Quantum Leap – the Connection between Darwinism and Climate Change
The above image is of a sculpture called Quantum Leap which sits on the banks of the River Severn in my home town of Shrewsbury, UK. It was installed in 2009 to mark the bi-centenuary of Charles Darwin who was born here and educated at Shrewsbury School. It represents the great move – or leap – forward that Darwin’s work made in our understanding of ourselves and the natural world.

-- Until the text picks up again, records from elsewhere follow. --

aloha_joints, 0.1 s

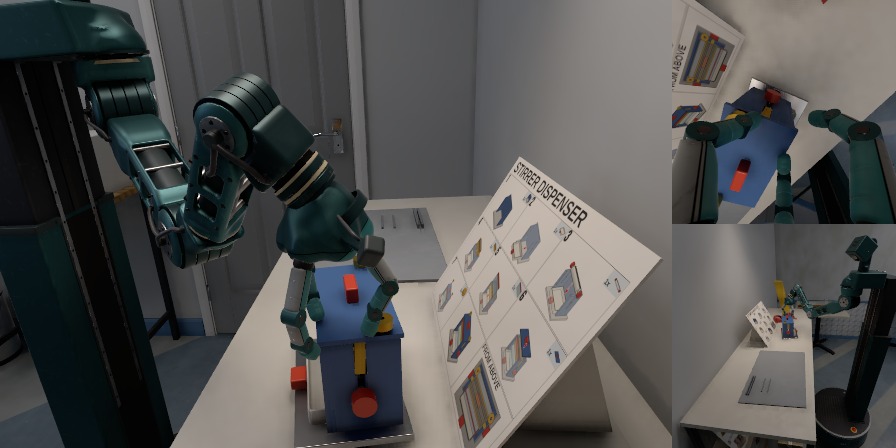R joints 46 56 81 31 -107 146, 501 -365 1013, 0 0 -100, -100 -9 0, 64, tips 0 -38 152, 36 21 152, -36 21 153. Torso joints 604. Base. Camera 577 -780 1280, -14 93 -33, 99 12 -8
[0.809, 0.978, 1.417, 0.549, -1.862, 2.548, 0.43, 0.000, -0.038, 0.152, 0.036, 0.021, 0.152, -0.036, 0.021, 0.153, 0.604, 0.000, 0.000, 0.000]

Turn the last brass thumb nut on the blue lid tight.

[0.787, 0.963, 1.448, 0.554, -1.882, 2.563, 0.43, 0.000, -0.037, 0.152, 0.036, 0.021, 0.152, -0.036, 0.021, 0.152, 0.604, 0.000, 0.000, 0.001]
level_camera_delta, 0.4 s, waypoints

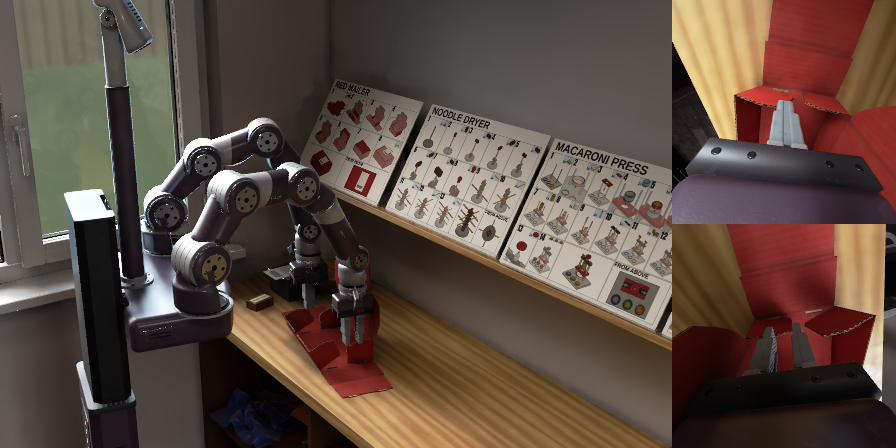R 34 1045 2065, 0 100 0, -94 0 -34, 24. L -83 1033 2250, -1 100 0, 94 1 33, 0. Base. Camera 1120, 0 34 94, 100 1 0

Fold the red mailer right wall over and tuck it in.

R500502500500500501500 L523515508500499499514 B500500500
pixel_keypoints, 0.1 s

Below is my own photograph taken yesterday in which the sculpture appears to be diving into the swirling flood waters of the swollen river following weeks of rain-fuelled storms. I took the picture from the terrace cafe which hugs the side of the Theatre Severn on the opposite bank – what you cannot see are the flood barriers erected some weeks ago to assist the exhausted river to keep within it’s banks and heave it’s watery burden downstream.
It was with a wry smile that on the first bright sunny day for weeks I attended the annual Darwin Lecture at the theatre given by Joe Cain, Professor of History and Philosophy of Biology at University College London. His subject was ‘The Scopes Monkey Trial of 1925 – Reality or Fiction’. John Scopes was put on trial for teaching evolution in an American secondary school in Tennessee and it marked a pivotal moment in the conflict between religion and science. However, the main point of the trial was to test the law and in so doing, raise the profile of the creation-evolution controversy. “It was” Cain said “essentially a story of denial which became a story about people” – the charismatic heads of both legal teams, politicians and even celebrities jumped on the band-wagon. The event was exploited by these people who used it to build interest in and also to create agitation about the issue, to suit and further their own individual aims. In so doing positions became deeply entrenched as each person added a layer to the argument creating an ever greater divide and making agreement appear impossible. The scientists were asking the fundamentalists to have faith not in God’s creation but in scientific fact. It was indeed a quantum leap and it didn’t happen overnight.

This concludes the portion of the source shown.